而吴懿的“大军”尚未抵达潼关,就发现关城守备森严,滚木礌石堆积如山。守将孙礼更是老成持重,任你如何鼓噪,只是谨守关隘,丝毫不为所动。疑兵之计,全然无效。
诸葛亮在中军帐中,听着魏延、赵云受阻的消息,沉默良久。他走到舆图前,手指缓缓划过北地郡那些新增的堡垒标记,又点了点潼关。“司马懿……竟能将防御做到如此滴水不漏,甚至预判了我军的出击方向。” 一股强烈的警惕感在他心中升起。此人之能,远超曹真、张合,实乃生平未见之大敌!
第一次隔空交手,两位绝顶谋士的奇兵尽数钝折,未掀波澜。战场,再次回到了正面僵持的泥潭。一种无形的、令人窒息的压力,笼罩在两军上空。
秋去冬来,凛冽的寒风如同刀子般刮过渭水平原。对于对峙的数十万大军而言,严寒比敌人的刀剑更为可怕。

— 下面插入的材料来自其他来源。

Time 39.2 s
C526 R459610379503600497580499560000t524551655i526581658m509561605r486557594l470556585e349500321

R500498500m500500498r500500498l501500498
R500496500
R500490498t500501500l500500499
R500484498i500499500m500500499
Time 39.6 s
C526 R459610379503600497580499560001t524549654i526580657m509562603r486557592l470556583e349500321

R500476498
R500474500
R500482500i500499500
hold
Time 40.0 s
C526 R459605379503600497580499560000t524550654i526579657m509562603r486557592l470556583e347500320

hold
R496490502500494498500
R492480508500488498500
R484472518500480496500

曹魏一方,皇帝曹叡坐镇长安城外大营,最初的锐气已被消磨殆尽。僵持带来的不仅是巨大的物资消耗,更是多方告急的战报:
宛城方向:徐庶、关平指挥荆州军,频频出襄樊,北侵南阳,兵锋威胁宛城,搅得中原腹地不得安宁。
合肥方向:太尉陆逊督率江东水陆军,不断攻击濡须口,并遣兵袭扰寿春、六安等地,扬州刺史疲于奔命。
内部压力:二十万大军的每日消耗堪称天文数字,从中原各州郡转运粮草,路途遥远,民夫怨声载道,朝廷内部要求撤军、先定内患的呼声日渐高涨。
曹叡年轻的脸庞上写满了疲惫与焦虑,他召来司马懿,揉着额头:“仲达,长安久攻不下,四方皆战,粮草转运维艰……莫非真要空耗国力于此?不如暂且退兵,稳固兖豫,再图后计?”
司马懿目光深邃,躬身道:“陛下,诸葛亮亦在苦苦支撑。此刻退兵,则前功尽弃,长安永归蜀矣!且示弱于敌,恐其气势更盛。然多方骚扰,确需应对。请陛下下旨,令曹休、满宠等加强宛城、合肥守备,采取守势,挫敌锐气即可。长安之战,臣必寻得破绽!”
然而,蜀汉一方同样不好过。诸葛亮虽预料到后勤压力,但实际情况比想象的更糟。